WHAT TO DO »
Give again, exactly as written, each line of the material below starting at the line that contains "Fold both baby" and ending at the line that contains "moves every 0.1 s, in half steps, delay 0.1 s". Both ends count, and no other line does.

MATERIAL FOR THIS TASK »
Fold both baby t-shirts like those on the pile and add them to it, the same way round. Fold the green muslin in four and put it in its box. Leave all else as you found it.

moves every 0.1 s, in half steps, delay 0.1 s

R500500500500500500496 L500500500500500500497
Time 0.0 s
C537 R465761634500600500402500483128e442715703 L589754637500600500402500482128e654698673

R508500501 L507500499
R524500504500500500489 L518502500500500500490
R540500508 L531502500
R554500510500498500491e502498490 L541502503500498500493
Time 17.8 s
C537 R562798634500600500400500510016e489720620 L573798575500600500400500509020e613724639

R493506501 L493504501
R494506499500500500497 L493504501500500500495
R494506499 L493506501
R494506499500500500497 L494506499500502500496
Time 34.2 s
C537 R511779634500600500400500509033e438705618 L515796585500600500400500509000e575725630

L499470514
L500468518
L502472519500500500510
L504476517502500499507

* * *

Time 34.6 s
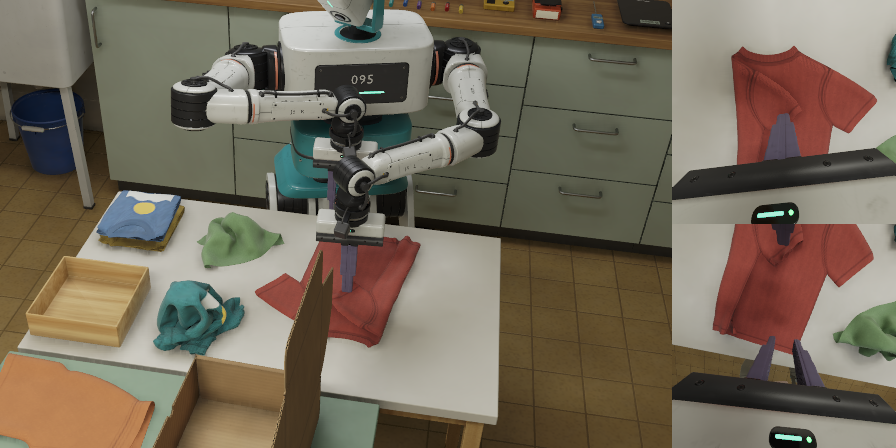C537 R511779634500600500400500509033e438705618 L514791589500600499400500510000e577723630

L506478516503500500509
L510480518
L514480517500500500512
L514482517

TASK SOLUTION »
Fold both baby t-shirts like those on the pile and add them to it, the same way round. Fold the green muslin in four and put it in its box. Leave all else as you found it.

moves every 0.1 s, in half steps, delay 0.1 s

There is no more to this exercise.